French Onion Atlantic Cod Baguettes
To cheese or not to cheese? The debate of whether or not to put cheese on fish has broken many friendships. At Iceland Catch we want to give everyone a chance to have a say in the debate. We’ve taken the classic flavors of French onion soup and turned them into a beautiful open-faced sandwich with our sweet tender cod as the star. You never know, this dish may just convert those “no cheese on fish people” in your life.
Serves 4
2 Tbsp. unsalted butter
3 Tbsp. olive oil, more for drizzling
3 large white onions, thinly sliced
Kosher salt and freshly ground black pepper
4 cod fillets
1 demi baguette, halved lengthwise and split
4 oz. gruyere, grated
¼ cup coarsely chopped fresh parsley
In a large heavy bottomed skillet melt the butter and 2 Tbsp. oil over medium low heat. Add the onions and a large pinch of salt. Cook, stirring, until the onions are completely soft and browned throughout, about 20 minutes.

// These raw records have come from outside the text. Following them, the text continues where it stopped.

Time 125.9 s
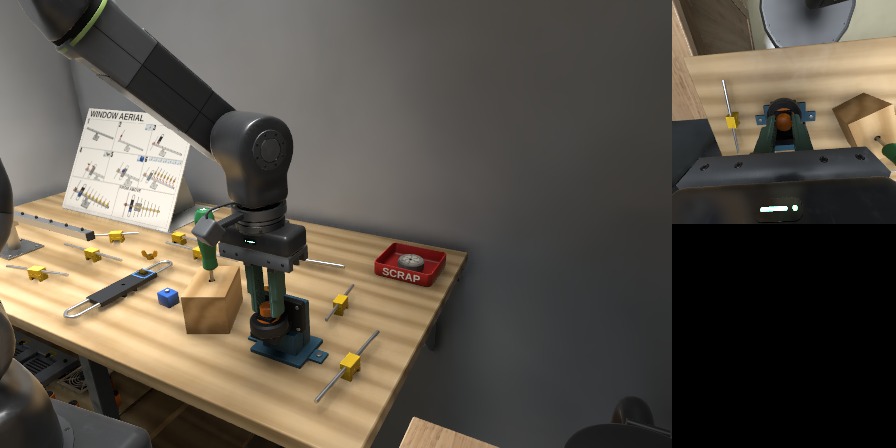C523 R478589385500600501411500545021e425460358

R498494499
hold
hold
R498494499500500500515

Transfer the onions to a bowl and add the remaining Tbsp. oil and raise the heat to medium-high. Season the cod fillets with salt and pepper. Sear the cod until golden, about 4 minutes, then flip and sear the other side, about 4 minutes.
Heat the oven to broil. Place the baguette halves cut side up on a large rimmed baking sheet.
Drizzle the tops with a little olive oil. Transfer each cod fillets to a piece of bread. Top with a quarter of the caramelized onions and sprinkle with the gruyere. Broil until the cheese is melted and bubbling, about 4 minutes.
Transfer to a plate and sprinkle with the parsley.